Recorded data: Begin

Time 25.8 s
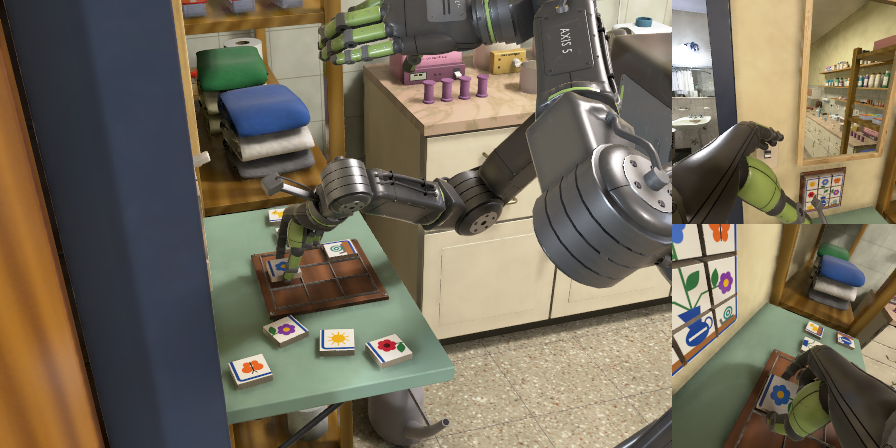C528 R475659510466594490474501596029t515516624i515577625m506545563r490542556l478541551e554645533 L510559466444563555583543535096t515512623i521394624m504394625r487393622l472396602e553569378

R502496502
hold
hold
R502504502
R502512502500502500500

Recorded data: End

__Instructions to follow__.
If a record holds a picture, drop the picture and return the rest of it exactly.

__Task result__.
Time 25.8 s
C528 R475659510466594490474501596029t515516624i515577625m506545563r490542556l478541551e554645533 L510559466444563555583543535096t515512623i521394624m504394625r487393622l472396602e553569378

R502496502
hold
hold
R502504502
R502512502500502500500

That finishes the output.